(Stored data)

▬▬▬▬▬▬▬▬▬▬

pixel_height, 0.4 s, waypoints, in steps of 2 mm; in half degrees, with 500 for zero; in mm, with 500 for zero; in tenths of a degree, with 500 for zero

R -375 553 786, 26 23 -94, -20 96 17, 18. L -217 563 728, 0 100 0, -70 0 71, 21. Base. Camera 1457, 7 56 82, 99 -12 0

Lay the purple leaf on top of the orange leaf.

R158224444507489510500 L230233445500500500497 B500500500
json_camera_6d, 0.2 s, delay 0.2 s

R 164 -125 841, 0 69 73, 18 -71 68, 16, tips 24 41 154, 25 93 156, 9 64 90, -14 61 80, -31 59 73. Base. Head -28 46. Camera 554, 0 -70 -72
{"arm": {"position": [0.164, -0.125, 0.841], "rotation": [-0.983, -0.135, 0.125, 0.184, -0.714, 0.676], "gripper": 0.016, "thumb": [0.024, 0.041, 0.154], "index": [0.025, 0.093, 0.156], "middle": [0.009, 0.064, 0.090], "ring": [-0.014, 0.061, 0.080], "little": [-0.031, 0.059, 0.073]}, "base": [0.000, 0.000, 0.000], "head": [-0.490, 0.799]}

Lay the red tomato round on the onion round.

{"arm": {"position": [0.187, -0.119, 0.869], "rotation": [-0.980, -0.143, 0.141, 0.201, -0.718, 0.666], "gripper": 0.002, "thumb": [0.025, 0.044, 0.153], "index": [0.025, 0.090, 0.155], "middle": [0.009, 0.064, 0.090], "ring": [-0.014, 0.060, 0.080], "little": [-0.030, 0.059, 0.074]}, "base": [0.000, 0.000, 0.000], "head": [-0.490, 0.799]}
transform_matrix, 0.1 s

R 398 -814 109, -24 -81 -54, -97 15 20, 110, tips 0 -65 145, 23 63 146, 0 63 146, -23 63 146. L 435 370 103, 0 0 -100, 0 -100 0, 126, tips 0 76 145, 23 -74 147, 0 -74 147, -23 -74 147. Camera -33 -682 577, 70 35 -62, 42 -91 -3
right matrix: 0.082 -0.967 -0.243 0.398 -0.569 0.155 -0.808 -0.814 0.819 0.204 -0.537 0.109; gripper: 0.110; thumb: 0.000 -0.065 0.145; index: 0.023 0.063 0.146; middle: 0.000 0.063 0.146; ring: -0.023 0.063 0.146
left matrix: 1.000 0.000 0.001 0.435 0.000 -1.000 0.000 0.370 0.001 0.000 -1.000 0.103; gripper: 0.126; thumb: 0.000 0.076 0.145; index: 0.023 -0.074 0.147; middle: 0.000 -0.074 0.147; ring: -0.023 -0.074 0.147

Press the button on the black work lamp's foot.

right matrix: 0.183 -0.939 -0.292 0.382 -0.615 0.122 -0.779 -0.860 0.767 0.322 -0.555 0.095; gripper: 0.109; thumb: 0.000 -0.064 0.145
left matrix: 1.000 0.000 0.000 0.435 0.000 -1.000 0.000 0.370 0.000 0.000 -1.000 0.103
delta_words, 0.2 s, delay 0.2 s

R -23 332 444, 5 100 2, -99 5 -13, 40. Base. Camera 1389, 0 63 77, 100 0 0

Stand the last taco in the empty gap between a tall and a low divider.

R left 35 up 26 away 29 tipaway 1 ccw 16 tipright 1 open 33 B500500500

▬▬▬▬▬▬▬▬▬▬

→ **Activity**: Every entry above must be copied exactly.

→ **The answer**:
pixel_height, 0.4 s, waypoints, in steps of 2 mm; in half degrees, with 500 for zero; in mm, with 500 for zero; in tenths of a degree, with 500 for zero

R -375 553 786, 26 23 -94, -20 96 17, 18. L -217 563 728, 0 100 0, -70 0 71, 21. Base. Camera 1457, 7 56 82, 99 -12 0

Lay the purple leaf on top of the orange leaf.

R158224444507489510500 L230233445500500500497 B500500500
json_camera_6d, 0.2 s, delay 0.2 s

R 164 -125 841, 0 69 73, 18 -71 68, 16, tips 24 41 154, 25 93 156, 9 64 90, -14 61 80, -31 59 73. Base. Head -28 46. Camera 554, 0 -70 -72
{"arm": {"position": [0.164, -0.125, 0.841], "rotation": [-0.983, -0.135, 0.125, 0.184, -0.714, 0.676], "gripper": 0.016, "thumb": [0.024, 0.041, 0.154], "index": [0.025, 0.093, 0.156], "middle": [0.009, 0.064, 0.090], "ring": [-0.014, 0.061, 0.080], "little": [-0.031, 0.059, 0.073]}, "base": [0.000, 0.000, 0.000], "head": [-0.490, 0.799]}

Lay the red tomato round on the onion round.

{"arm": {"position": [0.187, -0.119, 0.869], "rotation": [-0.980, -0.143, 0.141, 0.201, -0.718, 0.666], "gripper": 0.002, "thumb": [0.025, 0.044, 0.153], "index": [0.025, 0.090, 0.155], "middle": [0.009, 0.064, 0.090], "ring": [-0.014, 0.060, 0.080], "little": [-0.030, 0.059, 0.074]}, "base": [0.000, 0.000, 0.000], "head": [-0.490, 0.799]}
transform_matrix, 0.1 s

R 398 -814 109, -24 -81 -54, -97 15 20, 110, tips 0 -65 145, 23 63 146, 0 63 146, -23 63 146. L 435 370 103, 0 0 -100, 0 -100 0, 126, tips 0 76 145, 23 -74 147, 0 -74 147, -23 -74 147. Camera -33 -682 577, 70 35 -62, 42 -91 -3
right matrix: 0.082 -0.967 -0.243 0.398 -0.569 0.155 -0.808 -0.814 0.819 0.204 -0.537 0.109; gripper: 0.110; thumb: 0.000 -0.065 0.145; index: 0.023 0.063 0.146; middle: 0.000 0.063 0.146; ring: -0.023 0.063 0.146
left matrix: 1.000 0.000 0.001 0.435 0.000 -1.000 0.000 0.370 0.001 0.000 -1.000 0.103; gripper: 0.126; thumb: 0.000 0.076 0.145; index: 0.023 -0.074 0.147; middle: 0.000 -0.074 0.147; ring: -0.023 -0.074 0.147

Press the button on the black work lamp's foot.

right matrix: 0.183 -0.939 -0.292 0.382 -0.615 0.122 -0.779 -0.860 0.767 0.322 -0.555 0.095; gripper: 0.109; thumb: 0.000 -0.064 0.145
left matrix: 1.000 0.000 0.000 0.435 0.000 -1.000 0.000 0.370 0.000 0.000 -1.000 0.103
delta_words, 0.2 s, delay 0.2 s

R -23 332 444, 5 100 2, -99 5 -13, 40. Base. Camera 1389, 0 63 77, 100 0 0

Stand the last taco in the empty gap between a tall and a low divider.

R left 35 up 26 away 29 tipaway 1 ccw 16 tipright 1 open 33 B500500500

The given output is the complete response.